«Ci hanno scippato il Mondiale, ma non la nostra dignità»: il grido della Palestina dopo il rigore che ha spento un sogno

Per un attimo, la guerra si era fermata. Gaza era sempre lì, martoriata e devastata, ma nei campi profughi, tra le rovine di Khan Younis, nei vicoli di Rafah e tra le tende di fortuna allestite da chi ha perso tutto, qualcuno aveva ancora il cuore che batteva per qualcosa che non fosse la paura. Batteva per una partita di calcio. Per una maglia. Per una squadra che si chiamava semplicemente Palestina.

Poi, al minuto 82 di Palestina-Oman, un rigore mai visto, mai confermato, mai esistito. Un rigore che ha scippato un sogno e acceso l’ennesima ferita. «Non posso dire ai miei ragazzi che hanno perso. Non posso guardare in faccia mia madre, i miei fratelli, che ci guardavano da sotto una tenda, e raccontare loro che questo è stato solo un errore», racconta Ehab Abu Jazar, ct della Nazionale palestinese. Lui, originario di Khan Younis, ha la voce spezzata ma lo sguardo fermo. E una rabbia che si maschera sotto strati di dignità.

La squadra era in ritiro in Giordania, l’unico luogo sicuro dove potersi allenare. «Eravamo professionisti, ma anche figli, fratelli, padri. Allenarsi sapendo che la tua gente è sotto le bombe non è qualcosa che puoi spiegare. Mia madre dormiva in una tenda, insieme a tutta la famiglia. Si sono riuniti con dei pannelli solari per vedere le partite. Non era solo calcio, era un respiro. Era vita».

Per questo, quel rigore pesa come un crimine. «L’arbitro non ha controllato il VAR. Non c’era nulla. Eppure ci hanno eliminati così, mentre la nostra gente esultava, si aggrappava a una speranza, a un motivo per non sentirsi invisibile. Quando il pallone è entrato in rete, non era solo una partita persa. Era un’ingiustizia collettiva, l’ennesima».

Molti dei giocatori hanno famiglie nei campi profughi in Libano, in Cisgiordania, o sotto assedio a Gaza. «Eppure hanno messo gli scarpini e sono scesi in campo. Hanno cantato l’inno, hanno pianto, hanno segnato. Nessuno di loro ha chiesto qualcosa. Solo di essere ascoltato. Di essere visto. Di esistere». E invece, anche in campo, è tornata quella sensazione che i palestinesi conoscono fin troppo bene: essere ignorati, respinti, silenziati.

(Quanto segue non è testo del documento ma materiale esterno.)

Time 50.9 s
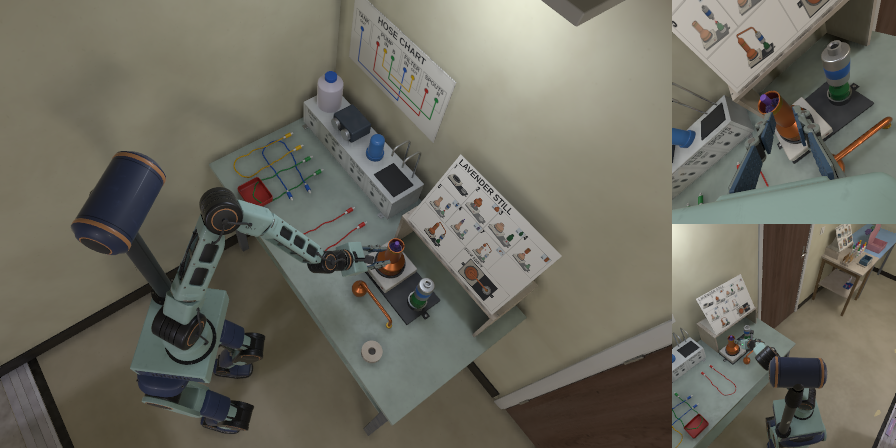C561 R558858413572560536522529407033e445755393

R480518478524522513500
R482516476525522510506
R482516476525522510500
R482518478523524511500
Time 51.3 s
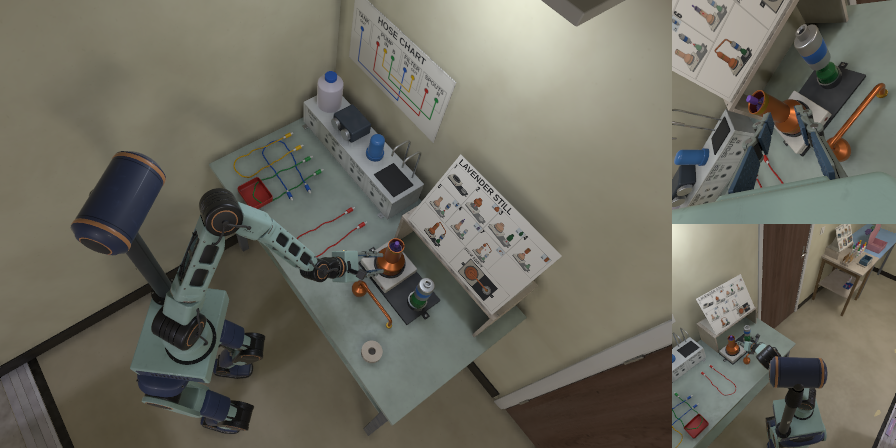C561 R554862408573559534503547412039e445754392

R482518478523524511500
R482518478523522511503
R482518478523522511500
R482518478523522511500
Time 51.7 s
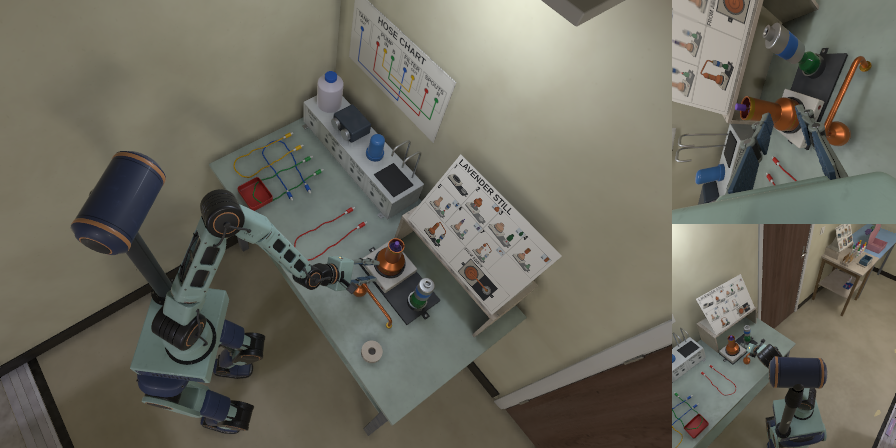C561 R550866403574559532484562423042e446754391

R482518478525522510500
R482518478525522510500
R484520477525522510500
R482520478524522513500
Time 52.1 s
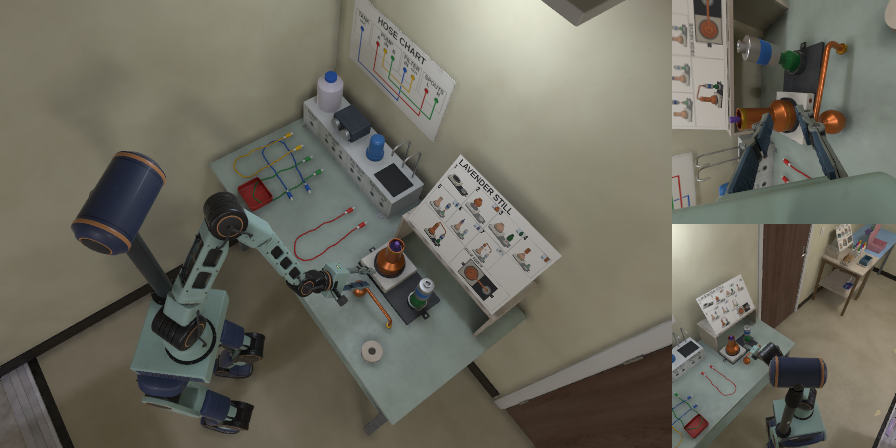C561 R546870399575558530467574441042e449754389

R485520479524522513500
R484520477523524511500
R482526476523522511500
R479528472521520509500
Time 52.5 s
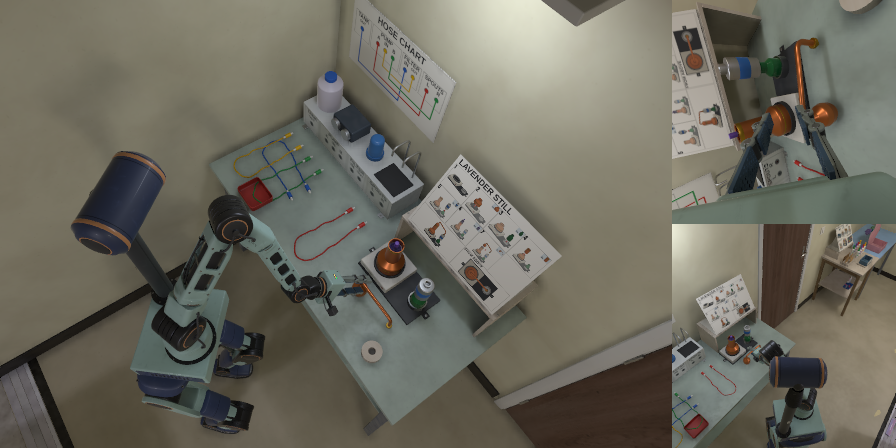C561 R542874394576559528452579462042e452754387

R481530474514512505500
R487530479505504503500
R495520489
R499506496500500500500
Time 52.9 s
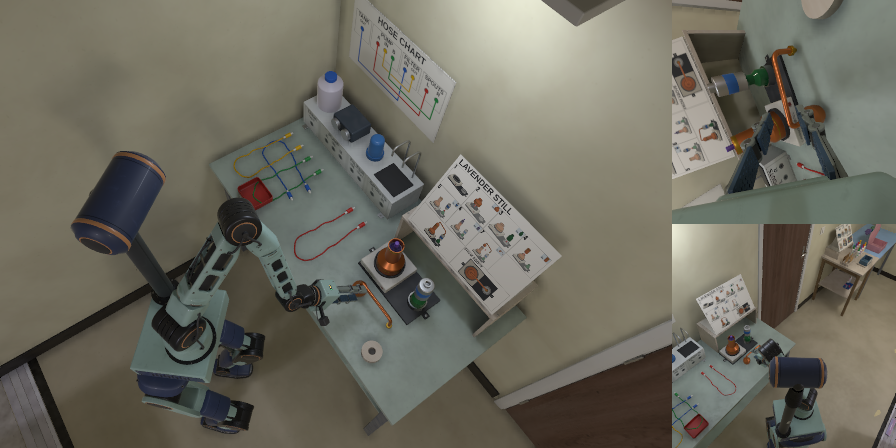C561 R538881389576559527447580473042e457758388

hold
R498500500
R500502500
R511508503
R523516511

La Federazione ha presentato un reclamo ufficiale alla FIFA. Abu Jazar non ci crede troppo: «Dal 1948 chiediamo giustizia. E siamo ancora qui, in piedi. Non ci aspettavamo regali, ma almeno rispetto delle regole. Siamo trattati come una comparsa. Ma lo sport dovrebbe essere equità, non complicità».

La voce si incrina quando parla di ciò che succede oltre il campo. «Ogni giocatore ha perso qualcuno. Nessuno a Gaza è stato risparmiato. Io ho perso amici, e la mia unica ossessione ora è salvare mia madre. Ogni telefonata potrebbe essere l’ultima. Ma siamo cresciuti così: ogni giorno è una sfida tra sopravvivenza e disperazione».

Per 90 minuti, racconta, il mondo ha visto la Palestina sorridere. «Il nostro popolo non aveva mai avuto il privilegio di sognare in diretta. Quei bambini, quegli anziani, tutti uniti per un pallone. E ora siamo qui, a raccogliere i cocci, a consolare ragazzi che avrebbero fatto la storia. Una generazione d’oro. Ma gliel’hanno negata».

Nel finale, arriva anche una lezione amara. «Mi chiedono se c’è spazio per il perdono. Ma non è questione di perdono. È questione di giustizia. Finché non saremo riconosciuti come esseri umani, uguali agli altri, non potrà esserci pace. Solo quando mi vedranno per ciò che sono – un uomo, un allenatore, un figlio – potremo smettere di lottare. Ma fino ad allora, continueremo. Perché questa maglia, ora più che mai, è tutto ciò che ci resta».